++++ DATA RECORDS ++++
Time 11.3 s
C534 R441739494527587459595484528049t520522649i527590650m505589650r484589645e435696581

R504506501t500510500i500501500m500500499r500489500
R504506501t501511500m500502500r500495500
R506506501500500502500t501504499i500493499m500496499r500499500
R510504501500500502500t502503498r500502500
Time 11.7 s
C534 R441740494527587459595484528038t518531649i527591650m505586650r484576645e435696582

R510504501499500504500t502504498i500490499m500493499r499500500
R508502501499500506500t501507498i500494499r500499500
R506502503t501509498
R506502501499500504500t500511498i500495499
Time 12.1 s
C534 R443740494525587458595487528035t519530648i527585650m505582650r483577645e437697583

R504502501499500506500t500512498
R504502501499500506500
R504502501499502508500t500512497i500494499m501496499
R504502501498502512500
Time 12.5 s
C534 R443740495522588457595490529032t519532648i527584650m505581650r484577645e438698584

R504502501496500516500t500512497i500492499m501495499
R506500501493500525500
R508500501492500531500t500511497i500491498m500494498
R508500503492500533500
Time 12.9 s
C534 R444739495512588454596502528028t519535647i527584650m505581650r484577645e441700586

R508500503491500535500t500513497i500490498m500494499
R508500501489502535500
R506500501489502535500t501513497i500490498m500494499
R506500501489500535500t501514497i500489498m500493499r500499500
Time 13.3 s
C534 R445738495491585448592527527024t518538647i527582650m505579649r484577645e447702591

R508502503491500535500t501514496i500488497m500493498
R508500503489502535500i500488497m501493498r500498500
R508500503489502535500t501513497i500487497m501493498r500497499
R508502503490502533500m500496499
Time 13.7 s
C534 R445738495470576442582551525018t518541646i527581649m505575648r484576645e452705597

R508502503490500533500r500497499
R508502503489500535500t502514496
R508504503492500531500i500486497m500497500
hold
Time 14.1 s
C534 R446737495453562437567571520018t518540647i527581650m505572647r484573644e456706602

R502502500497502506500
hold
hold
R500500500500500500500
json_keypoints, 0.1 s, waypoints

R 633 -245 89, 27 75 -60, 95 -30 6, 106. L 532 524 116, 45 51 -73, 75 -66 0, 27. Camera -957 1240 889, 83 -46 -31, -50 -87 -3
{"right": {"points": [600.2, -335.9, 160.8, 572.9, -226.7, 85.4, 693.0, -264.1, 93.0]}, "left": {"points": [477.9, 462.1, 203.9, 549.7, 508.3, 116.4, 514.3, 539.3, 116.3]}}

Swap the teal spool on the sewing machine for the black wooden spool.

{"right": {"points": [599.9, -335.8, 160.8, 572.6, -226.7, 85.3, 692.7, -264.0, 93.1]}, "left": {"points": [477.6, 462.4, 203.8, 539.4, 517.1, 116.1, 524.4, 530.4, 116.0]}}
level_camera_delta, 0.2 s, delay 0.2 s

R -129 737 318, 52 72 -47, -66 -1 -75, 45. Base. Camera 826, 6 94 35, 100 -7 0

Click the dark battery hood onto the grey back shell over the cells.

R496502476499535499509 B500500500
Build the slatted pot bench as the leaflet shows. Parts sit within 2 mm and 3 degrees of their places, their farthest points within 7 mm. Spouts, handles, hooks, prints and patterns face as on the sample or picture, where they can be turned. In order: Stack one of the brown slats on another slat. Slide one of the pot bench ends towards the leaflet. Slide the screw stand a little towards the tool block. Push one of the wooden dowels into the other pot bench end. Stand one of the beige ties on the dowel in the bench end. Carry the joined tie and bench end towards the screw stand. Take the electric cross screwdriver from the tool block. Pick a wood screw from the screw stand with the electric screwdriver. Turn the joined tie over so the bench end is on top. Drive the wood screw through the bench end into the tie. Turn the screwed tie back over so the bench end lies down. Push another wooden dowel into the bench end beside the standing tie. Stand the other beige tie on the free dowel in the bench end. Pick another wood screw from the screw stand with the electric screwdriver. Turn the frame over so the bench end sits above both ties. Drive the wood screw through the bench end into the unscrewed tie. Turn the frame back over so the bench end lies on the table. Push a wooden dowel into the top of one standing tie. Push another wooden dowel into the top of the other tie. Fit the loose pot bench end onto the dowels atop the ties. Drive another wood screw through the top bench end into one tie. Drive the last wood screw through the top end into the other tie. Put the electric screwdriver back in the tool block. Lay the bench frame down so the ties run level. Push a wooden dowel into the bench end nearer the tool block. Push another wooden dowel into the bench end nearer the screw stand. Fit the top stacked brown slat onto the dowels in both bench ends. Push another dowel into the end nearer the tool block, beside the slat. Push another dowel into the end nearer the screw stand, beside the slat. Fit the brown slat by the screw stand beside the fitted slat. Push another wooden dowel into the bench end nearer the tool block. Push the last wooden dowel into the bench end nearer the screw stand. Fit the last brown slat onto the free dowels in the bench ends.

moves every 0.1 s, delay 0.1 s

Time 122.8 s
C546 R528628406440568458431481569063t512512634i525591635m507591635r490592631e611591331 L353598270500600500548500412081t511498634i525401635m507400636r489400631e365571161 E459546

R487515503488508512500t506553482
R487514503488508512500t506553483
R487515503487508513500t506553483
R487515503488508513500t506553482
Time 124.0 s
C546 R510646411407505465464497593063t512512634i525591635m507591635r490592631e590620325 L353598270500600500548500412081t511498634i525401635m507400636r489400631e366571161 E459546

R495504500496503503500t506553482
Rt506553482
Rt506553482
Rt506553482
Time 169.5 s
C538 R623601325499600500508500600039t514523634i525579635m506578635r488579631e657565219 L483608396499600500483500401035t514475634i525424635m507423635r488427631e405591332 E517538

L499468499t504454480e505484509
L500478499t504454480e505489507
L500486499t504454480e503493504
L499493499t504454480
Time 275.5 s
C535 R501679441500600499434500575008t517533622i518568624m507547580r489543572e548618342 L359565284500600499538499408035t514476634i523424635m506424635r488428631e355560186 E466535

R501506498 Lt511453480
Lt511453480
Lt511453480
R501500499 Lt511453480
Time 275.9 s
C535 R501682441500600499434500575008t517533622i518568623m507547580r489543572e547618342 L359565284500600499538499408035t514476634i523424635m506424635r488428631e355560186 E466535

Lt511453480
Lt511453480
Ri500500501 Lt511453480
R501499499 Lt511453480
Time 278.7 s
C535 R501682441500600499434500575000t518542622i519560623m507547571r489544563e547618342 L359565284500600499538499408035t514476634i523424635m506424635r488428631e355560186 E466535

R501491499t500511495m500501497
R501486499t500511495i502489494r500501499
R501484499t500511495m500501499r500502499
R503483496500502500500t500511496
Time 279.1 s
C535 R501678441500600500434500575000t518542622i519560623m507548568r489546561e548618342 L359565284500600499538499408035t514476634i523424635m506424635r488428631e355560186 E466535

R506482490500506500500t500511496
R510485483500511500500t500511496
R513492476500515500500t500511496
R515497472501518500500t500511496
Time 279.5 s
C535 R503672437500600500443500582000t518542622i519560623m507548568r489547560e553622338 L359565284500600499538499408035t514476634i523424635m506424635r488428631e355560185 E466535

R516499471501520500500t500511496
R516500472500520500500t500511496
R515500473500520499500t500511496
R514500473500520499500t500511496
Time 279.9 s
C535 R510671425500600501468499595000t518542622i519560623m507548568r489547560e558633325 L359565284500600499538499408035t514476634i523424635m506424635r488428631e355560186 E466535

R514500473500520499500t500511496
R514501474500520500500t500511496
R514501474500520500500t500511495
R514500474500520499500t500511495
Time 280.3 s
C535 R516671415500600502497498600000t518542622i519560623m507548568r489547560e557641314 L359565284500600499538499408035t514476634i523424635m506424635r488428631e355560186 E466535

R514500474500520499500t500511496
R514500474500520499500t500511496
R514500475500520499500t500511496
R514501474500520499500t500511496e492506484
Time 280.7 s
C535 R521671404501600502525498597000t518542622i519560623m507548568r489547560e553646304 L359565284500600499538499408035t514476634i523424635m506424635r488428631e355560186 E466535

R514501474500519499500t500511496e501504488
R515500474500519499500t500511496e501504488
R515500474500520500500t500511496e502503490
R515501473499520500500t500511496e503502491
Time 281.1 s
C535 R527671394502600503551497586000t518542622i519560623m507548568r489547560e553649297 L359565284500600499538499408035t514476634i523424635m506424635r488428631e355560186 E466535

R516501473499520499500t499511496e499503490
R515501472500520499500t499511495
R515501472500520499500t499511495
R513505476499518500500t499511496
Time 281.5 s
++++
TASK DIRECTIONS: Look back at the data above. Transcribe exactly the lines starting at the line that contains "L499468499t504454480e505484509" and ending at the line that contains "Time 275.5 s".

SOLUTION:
L499468499t504454480e505484509
L500478499t504454480e505489507
L500486499t504454480e503493504
L499493499t504454480
Time 275.5 s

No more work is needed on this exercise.